Ou considere o remake do ano passado de West Side Story. Discutindo o filme, ainda em desenvolvimento, em entrevista em 2018, Rita Moreno, estrela tanto da versão original quanto da atualizada, abordou a evolução da personagem Anybodys, uma moleca cujas tentativas desesperadas de ingressar nos Jets são frustradas devido a ela ser uma menina. Em 1961, quando o filme original estreou, o infame “Código de Produção” da indústria cinematográfica proibia representações abertas da homossexualidade. Meio século depois, entusiasmado Moreno, a natureza autêntica de Anybodys pode finalmente ser realizada na tela. “Qualquer um pode ser o que ela sempre quis ser: uma lésbica”, disse ela. “Isso é realmente o que ela era e o que ela deveria ser, mas na época isso era o mais longe que eles podiam ir.” Após o lançamento do filme três anos depois, no entanto, Anybodys foi convertido em um homem transgênero.
Uma das grandes realizações, em grande parte não anunciadas, do movimento pelos direitos dos homossexuais – e dos gays como indivíduos – foi obscurecer um binarismo de gênero rígido demais.
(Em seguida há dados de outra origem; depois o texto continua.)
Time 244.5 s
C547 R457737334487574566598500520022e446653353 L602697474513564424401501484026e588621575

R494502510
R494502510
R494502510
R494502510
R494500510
Ao expandir nossas noções sobre o que significa ser homem ou mulher, os gays não apenas se libertaram dos estereótipos restritivos de gênero. Eles libertaram a sociedade. Graças em grande parte à coragem de uma geração anterior de gays e lésbicas como Norah Vincent, os homens heterossexuais podem expressar afeição uns pelos outros com menos medo de terem sua masculinidade questionada, enquanto as mulheres heterossexuais enfrentam menos pressão para se conformar aos padrões tradicionais (e implacável) padrões de beleza feminina. O medo de ser chamado de “gay” – uma palavra que, não muito tempo atrás, saía da língua dos adolescentes americanos tão facilmente quanto “retardado” décadas antes – não nos assombra mais como antes. E, no entanto, assim que chegamos ao ponto em que poderíamos celebrar essa ruptura há muito esperada das normas de gênero, um novo movimento, marchando sob a bandeira do “progresso”, busca reimpor isso.